Dear Abby: I recently started dating one of my graduate school classmates. We come from different cultures, but we get along great and I really like him.
My problem is he’s very close to his family, who seem to like me very much, but I always feel left out around them. An example: The nine of us went out to dinner and the whole time they were speaking to each other in their native tongue while I just sat there. Then, after dinner, his parents asked why I was so quiet.
The family speaks English fluently and are otherwise nice to me. When I confronted my boyfriend about it, he said it would be disrespectful for him to speak to his elders in English.

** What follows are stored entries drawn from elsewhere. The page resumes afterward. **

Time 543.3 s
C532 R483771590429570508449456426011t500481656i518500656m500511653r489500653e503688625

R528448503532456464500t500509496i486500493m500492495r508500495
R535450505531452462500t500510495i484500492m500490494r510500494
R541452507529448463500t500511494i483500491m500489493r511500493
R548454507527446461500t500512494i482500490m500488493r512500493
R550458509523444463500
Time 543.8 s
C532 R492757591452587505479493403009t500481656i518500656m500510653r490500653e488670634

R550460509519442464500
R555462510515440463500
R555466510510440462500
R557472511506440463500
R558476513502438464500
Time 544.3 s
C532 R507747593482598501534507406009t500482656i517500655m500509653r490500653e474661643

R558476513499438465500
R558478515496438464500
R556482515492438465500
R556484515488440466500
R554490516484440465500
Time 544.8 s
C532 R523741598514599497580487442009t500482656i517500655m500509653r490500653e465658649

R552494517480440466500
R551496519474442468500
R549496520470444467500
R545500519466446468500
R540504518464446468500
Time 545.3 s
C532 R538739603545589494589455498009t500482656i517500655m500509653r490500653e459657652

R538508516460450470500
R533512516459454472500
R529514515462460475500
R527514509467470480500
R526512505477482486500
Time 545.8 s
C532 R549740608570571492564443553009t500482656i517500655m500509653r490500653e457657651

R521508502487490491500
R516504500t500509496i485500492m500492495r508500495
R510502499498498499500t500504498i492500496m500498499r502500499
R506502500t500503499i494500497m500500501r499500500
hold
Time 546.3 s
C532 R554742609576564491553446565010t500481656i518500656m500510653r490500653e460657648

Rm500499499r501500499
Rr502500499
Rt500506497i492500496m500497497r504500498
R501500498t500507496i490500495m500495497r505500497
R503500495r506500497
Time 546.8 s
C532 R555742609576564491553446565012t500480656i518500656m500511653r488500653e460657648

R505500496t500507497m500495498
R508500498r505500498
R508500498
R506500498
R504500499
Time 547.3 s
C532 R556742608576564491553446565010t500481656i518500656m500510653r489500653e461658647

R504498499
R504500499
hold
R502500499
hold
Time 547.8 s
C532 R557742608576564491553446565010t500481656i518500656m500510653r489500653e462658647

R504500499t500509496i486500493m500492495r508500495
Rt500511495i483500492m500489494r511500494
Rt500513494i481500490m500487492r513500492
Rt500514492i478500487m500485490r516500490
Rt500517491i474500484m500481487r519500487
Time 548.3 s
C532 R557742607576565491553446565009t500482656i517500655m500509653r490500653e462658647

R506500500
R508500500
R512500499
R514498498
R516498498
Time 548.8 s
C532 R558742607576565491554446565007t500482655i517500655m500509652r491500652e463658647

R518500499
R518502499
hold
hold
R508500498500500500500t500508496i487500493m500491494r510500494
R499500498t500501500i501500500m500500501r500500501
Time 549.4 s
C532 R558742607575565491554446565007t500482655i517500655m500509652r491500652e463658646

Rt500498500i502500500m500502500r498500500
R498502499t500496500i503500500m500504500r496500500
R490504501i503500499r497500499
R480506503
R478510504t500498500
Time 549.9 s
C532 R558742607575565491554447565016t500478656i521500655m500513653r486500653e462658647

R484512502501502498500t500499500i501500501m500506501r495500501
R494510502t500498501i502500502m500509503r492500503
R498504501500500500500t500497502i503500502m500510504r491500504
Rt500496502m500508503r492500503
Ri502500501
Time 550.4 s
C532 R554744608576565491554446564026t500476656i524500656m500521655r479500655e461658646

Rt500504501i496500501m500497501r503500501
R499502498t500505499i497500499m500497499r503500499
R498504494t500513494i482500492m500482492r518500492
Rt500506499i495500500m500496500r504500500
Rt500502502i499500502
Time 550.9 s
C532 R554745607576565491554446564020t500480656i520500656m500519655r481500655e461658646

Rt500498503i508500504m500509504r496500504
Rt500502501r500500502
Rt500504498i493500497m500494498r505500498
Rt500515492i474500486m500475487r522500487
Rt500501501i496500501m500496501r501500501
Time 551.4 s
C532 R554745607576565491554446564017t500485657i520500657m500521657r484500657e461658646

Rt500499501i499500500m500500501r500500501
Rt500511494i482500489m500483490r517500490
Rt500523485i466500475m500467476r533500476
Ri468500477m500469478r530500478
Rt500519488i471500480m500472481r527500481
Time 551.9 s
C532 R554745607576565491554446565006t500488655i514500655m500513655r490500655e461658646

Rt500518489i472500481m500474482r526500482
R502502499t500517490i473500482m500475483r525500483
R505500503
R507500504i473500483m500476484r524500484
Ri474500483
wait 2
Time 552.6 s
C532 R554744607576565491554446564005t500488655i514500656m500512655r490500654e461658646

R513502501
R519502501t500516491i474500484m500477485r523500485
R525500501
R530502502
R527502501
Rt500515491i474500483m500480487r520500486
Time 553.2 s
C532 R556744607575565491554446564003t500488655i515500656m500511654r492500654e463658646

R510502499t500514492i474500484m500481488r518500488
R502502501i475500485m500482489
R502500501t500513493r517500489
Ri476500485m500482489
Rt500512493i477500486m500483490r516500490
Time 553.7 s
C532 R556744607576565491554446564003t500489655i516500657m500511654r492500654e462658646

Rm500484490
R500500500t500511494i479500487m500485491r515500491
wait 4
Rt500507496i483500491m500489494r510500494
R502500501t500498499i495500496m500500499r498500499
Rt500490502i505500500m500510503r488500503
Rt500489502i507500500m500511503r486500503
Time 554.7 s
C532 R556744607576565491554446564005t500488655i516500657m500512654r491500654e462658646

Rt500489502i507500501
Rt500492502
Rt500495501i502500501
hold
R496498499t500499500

I want a future with this man, but I know it won’t work out if I can’t be included in his family. Am I wrong to think they should involve me in the conversation?
Outsider in New York
In light of the fact that everyone knows you don’t speak the language, their behavior does seem inconsiderate — particularly if it’s happening often. Perhaps you should speak to them about it and ask to be included in the conversation. An alternative would be to take a crash course in their native tongue so you’ll have some idea about what’s being said. (And won’t they be surprised when you respond!)
One thing about your letter does concern me, however, because it raises a potential red flag. Does your boyfriend’s unwillingness to stand up for you foretell a pattern of always deferring to his parents? If that’s the case, it could be a source of frustration and conflict for you in the future. Please think about it.